Hallo Emma *:)


    Ich hatte kürzlich mit einer Freundin das Thema, dass negative Dinge aus der Kindheit sich beim eigenen Kind widerholen könnten.


    Auf meine ängstliche Frage hin, ob mir das dann auch so ergehen würde meinte sie nur:


    Du hast dich damit auseinandergesetzt, du bist dir dessen bewusst, du machst dir Gedanken, du reflektierst!


    Nein, das wird bei dir ganz sicher nicht so laufen!


    Ich denke dieser Satz passt auch auf dich :)*


    Glückwunsch von einer Jungenmama, die schon jetzt keine Lust auf Ritterspiele und Drachensteigen hat, ihren Kleinen aber trotzdem niemals eintauschen würde @:)

    Emma


    Ich habe jetzt den Faden nur schnell quergelesen (deinen Anfang aber ausfuehrlich), von daher gibt's jetzt eventuell Wiederholungen oder Missverstaendnisse. Wie dem auch sei.

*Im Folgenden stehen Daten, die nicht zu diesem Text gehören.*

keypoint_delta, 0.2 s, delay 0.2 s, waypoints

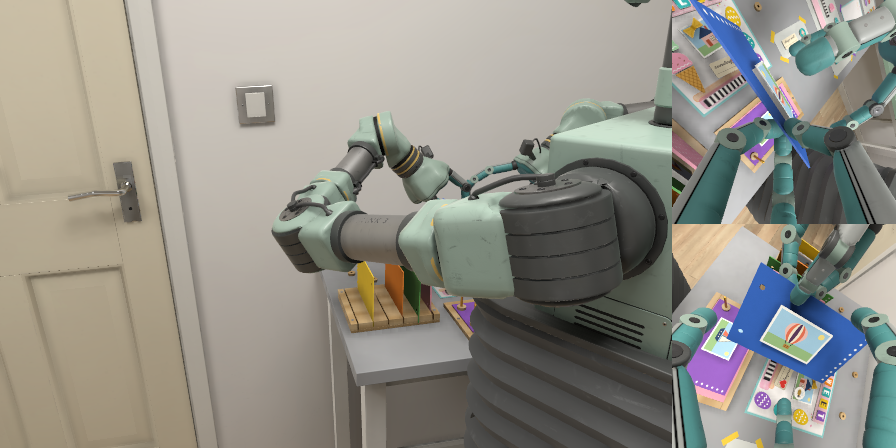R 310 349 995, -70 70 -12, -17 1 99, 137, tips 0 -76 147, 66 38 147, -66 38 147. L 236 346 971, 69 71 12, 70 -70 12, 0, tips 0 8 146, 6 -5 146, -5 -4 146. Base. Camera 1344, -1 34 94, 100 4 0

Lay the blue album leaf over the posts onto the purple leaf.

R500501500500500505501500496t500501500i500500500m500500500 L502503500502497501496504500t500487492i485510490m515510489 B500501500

    Ich finde, dass du auf der ersten Seite sehr klar und einleuchtend erklaert hast, woher deine Probleme bei der Vorstellung, ein Maedchen zu bekommen, kommen. Das ist deine Geschichte, das bist du. So fuehlst du. Daran ist nichts falsch. Du darfst so fuehlen. Wie auch andere denke ich, der beste Schluessel ist, dass du dich genauso mit der Sache auseinandersetzt, wie du es anscheinend tust. Du bist ehrlich zu dir. Du erkennst deine Gefuehle an, auch wenn sie dir auf Anhieb "unpassend" oder "unpraktisch" vorkommen. Und du hast den Vorsatz, deine Tochter zu lieben und so gut es geht mit ihr umzugehen trotz dieser Gefuehle.


    Ich sehe es so wie glaube ich auch andere schon geschrieben haben, dass es wegen deiner Vergangenheit eine Aufgabe an dich ist, eine Art Herausforderung. Es steckt auch ein grosses Potenzial da drin, dass es dich an einen "wunden Punkt" fuehlt, aber auch auf laengere Sicht vielleicht dahin, besser mit dir selber ins Reine zu kommen. Das hiesse nicht, dass du deine Tochter fuer deine eigenen Probleme "benutzt", denn es ist ja gar kein Widerspruch darin, deine Tochter zu lieben und gut fuer sie zu sorgen, und sie bzw. euer Verhaeltnis auch als Anlass zu nehmen, dich zu entwickeln und etwas ueber dich selber zu lernen.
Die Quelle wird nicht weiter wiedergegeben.